Quick Pattern: Basic Query
❌ Legacy Approach
from climakitae.core.data_interface import DataParameters, get_data
# Build parameters using the legacy field names
params = DataParameters()
params.downscaling_method = "Dynamical" # WRF
params.resolution = "3 km" # ≈ grid_label d03
params.timescale = "monthly" # ≈ table_id 'mon'
params.variable = "Maximum air temperature at 2m" # display name, not 't2max'
params.scenario_historical = ["Historical Climate"]
params.scenario_ssp = [] # historical-only example
params.time_slice = (2015, 2015) # year range, NOT date strings
params.area_subset = "CA counties"
params.cached_area = ["Los Angeles County"]
data = get_data(params)
✅ ClimateData Approach
from climakitae.new_core.user_interface import ClimateData
# Fluent/builder pattern
data = (ClimateData()
.catalog("cadcat")
.activity_id("WRF")
.table_id("mon")
.grid_label("d03")
.variable("t2max")
.processes({
"time_slice": ("2015-01-01", "2015-12-31"),
"clip": "Los Angeles"
})
.get())
Benefits of ClimateData: - Cleaner syntax with method chaining - Query state visible in code flow (no hidden dict state) - Processors replace ad-hoc parameters (time_slice, clip, export) - Better IDE autocomplete and type hints
Pattern: Discovering Options
❌ Legacy Approach
from climakitae.core.data_interface import DataParameters
params = DataParameters()
# Manual inspection or reading docs
available_catalogs = ["cadcat", "renewables"] # Hardcoded
available_variables = ["tasmax", "tasmin", "pr", ...] # Check docs
# Trial-and-error or print statements
print(params.grid_label) # Check what's set
✅ ClimateData Approach
from climakitae.new_core.user_interface import ClimateData
cd = ClimateData()
# Programmatic discovery
cd.show_catalog_options() # All available catalogs
cd.show_variable_options() # All available variables for current catalog
cd.show_grid_label_options() # All available resolutions
cd.show_boundary_options() # All clipping regions
# Filtered discovery (options update as you chain)

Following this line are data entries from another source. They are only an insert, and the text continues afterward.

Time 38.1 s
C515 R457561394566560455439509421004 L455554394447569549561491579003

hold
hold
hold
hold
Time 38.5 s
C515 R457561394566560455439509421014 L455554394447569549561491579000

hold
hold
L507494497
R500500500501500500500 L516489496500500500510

cd.catalog("cadcat").show_activity_id_options() # Only activity IDs for cadcat
Pattern: Clipping / Spatial Subsetting
❌ Legacy Approach
params = DataParameters()
params.variable = "Maximum air temperature at 2m"

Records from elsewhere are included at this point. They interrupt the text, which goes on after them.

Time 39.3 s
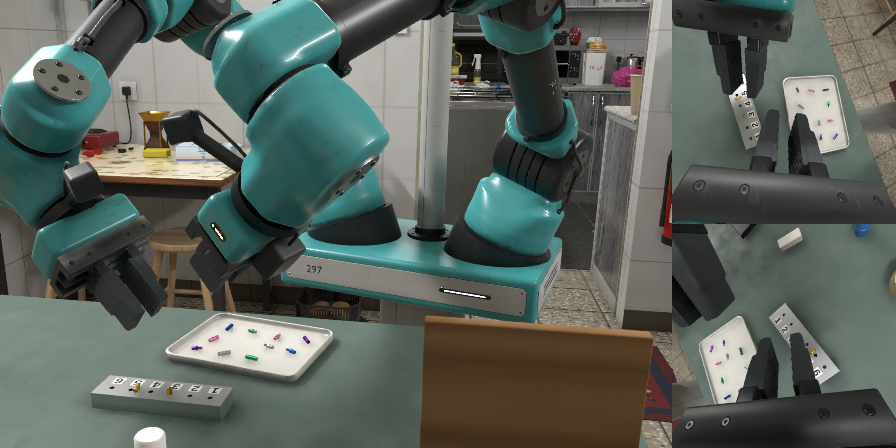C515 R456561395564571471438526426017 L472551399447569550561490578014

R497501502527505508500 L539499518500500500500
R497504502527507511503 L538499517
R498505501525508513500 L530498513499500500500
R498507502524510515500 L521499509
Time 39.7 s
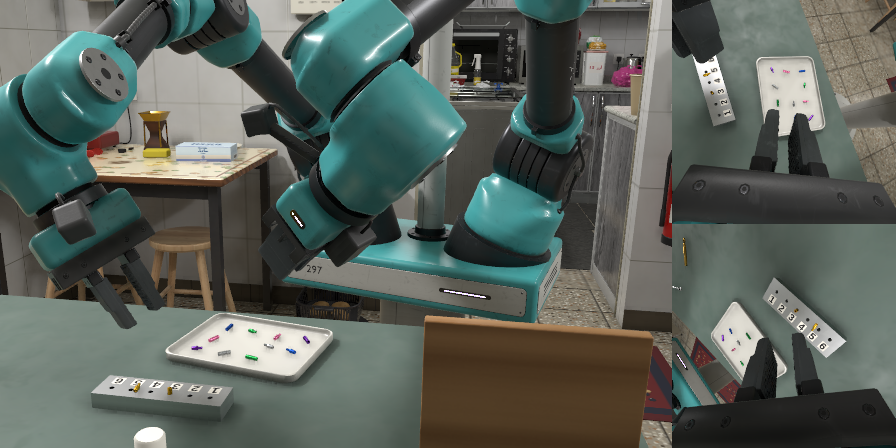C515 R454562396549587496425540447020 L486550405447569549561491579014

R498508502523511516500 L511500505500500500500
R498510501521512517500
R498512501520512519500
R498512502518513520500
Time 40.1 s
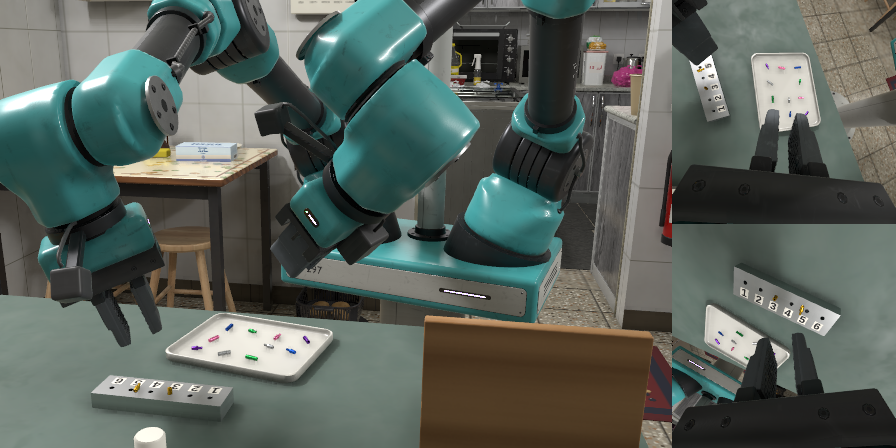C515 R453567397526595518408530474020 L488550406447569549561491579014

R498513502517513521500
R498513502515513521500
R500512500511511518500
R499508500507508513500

# Named area (boundary layer + cached entry)
params.area_subset = "CA counties"
params.cached_area = ["Los Angeles County"]
# OR for a single point, set lat/lon ranges to a degenerate range
params.latitude = (34.05, 34.05)
params.longitude = (-118.25, -118.25)
✅ ClimateData Approach
# Named region
data = (cd.variable("t2max")
.processes({"clip": "Los Angeles"})
.get())
# Single point (lat, lon)
data = (cd.variable("t2max")
.processes({"clip": (34.05, -118.25)})
.get())
# Multiple points
data = (cd.variable("t2max")
.processes({"clip": [(34.05, -118.25), (37.77, -122.42)]})
.get())
# Bounding box ((lat_min, lat_max), (lon_min, lon_max))
data = (cd.variable("t2max")
.processes({"clip": ((34.0, 36.0), (-121.0, -119.0))})
.get())
Pattern: Exporting Data
❌ Legacy Approach
from climakitae.core import data_export
data = get_data(params)
# Export to specific format
data_export.export(data, "output.nc", format="netcdf")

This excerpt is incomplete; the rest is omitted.